Actor Matt Damon once mentioned the downside of tabloids and publicity: “If people can see 16 pictures of you drinking coffee or walking your dog, I think it dilutes the desire to see you in a movie.”

Early in your career: Wave your arms and be noticed. Later in your career: Most value comes from scarcity.


Investor Howard Marks once told the story of an investor whose performance was never in the top half of his peers in any given year. But, cumulatively, over a 14-year period, he ranked in the top 4% of his peers.

Bond giant PIMCO has an idea called “strategic mediocrity”: You’re never the best in the short run, but you stick around long enough to outlive the competition and come out on top.


Pension & Investment Age used to publish a list of the best-performing investment managers.

In 1981, Forbes realized that the top-ranked investor of the previous decade was a 72-year-old named Edgerton Welch. Virtually no one had heard of him.

Forbes paid him a visit. Welch said he had never heard of Benjamin Graham and had no formal investment education. When asked how he achieved his success, Welch pulled out a copy of ValueLine – a publication that ranks stocks by how cheap they are – and said he bought the ones ranked “1” (the cheapest) that Merrill Lynch or E.F. Hutton also liked. When any of those three changed their opinion, he sold.

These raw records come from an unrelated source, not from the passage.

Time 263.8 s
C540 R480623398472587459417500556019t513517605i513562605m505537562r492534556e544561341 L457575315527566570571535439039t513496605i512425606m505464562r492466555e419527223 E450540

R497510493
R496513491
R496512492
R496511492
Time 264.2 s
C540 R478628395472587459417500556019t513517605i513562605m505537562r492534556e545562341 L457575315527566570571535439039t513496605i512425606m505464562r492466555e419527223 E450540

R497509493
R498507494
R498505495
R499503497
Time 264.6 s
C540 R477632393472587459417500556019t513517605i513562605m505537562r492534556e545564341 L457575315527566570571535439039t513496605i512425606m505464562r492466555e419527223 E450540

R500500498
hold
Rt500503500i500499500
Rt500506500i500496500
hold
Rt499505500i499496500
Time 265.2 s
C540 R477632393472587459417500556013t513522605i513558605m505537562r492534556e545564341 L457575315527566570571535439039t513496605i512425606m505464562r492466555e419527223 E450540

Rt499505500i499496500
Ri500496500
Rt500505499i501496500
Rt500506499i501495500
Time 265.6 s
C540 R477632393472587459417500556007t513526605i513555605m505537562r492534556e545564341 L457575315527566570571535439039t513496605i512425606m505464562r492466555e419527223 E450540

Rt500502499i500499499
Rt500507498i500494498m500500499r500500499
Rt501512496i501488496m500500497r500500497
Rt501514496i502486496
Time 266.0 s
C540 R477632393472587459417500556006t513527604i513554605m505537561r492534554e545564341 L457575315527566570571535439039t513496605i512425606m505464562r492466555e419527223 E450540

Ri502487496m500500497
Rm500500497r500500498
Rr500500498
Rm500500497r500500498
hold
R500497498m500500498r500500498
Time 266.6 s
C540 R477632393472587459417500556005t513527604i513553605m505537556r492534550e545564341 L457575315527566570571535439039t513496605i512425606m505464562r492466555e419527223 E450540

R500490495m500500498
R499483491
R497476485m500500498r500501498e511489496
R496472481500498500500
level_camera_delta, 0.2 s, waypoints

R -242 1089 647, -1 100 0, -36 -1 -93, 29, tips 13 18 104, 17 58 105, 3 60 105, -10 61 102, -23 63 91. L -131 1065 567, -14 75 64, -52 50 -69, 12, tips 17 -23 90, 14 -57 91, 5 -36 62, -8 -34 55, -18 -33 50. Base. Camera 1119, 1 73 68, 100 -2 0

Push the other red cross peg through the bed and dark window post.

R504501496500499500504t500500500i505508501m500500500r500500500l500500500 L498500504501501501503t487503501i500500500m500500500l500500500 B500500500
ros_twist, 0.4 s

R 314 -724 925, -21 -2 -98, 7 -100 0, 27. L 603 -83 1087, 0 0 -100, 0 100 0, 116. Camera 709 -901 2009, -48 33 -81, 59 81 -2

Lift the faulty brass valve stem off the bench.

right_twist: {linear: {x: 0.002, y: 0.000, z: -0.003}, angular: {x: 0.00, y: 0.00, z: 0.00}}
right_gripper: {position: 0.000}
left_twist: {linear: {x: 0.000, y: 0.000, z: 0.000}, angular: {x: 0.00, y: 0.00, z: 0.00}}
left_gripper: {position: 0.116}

Forbes wrote: “His secret isn’t the system but his own consistency.”

A lot of things work like that: Consistency beats intelligence, if only because it takes emotion out of the equation.


Henry Ford had a rule for his factories: No one could keep a record of the experiments that were tried and failed.

Ford wrote in his book My Life and Work:

I am not particularly anxious for the men to remember what someone else has tried to do in the past, for then we might quickly accumulate far too many things that could not be done.

That is one of the troubles with extensive records. If you keep on recording all of your failures you will shortly have a list showing that there is nothing left for you to try – whereas it by no means follows because one man has failed in a certain method that another man will not succeed.

That was Ford’s experience. “We get some of our best results from letting fools rush in where angels fear to tread.” He wrote: “Hardly a week passes without some improvement being made somewhere in machine or process, and sometimes this is made in defiance of what is called “the best shop practice.”

The important thing is that when something that previously didn’t work suddenly does, it doesn’t necessarily mean the people who tried it first were wrong. It usually means other parts of the system have evolved in a way that allows what was once impossible to now become practical.


Paul Graham once wrote:

One way to tell whether a field has consistent standards is the overlap between the leading practitioners and the people who teach the subject in universities.

At one end of the scale you have fields like math and physics, where nearly all the teachers are among the best practitioners.

In the middle are medicine, law, history, architecture, and computer science, where many are.

At the bottom are business, literature, and the visual arts, where there’s almost no overlap between the teachers and the leading practitioners.

He concluded: “How much you should worry about being an outsider depends on the quality of the insiders.”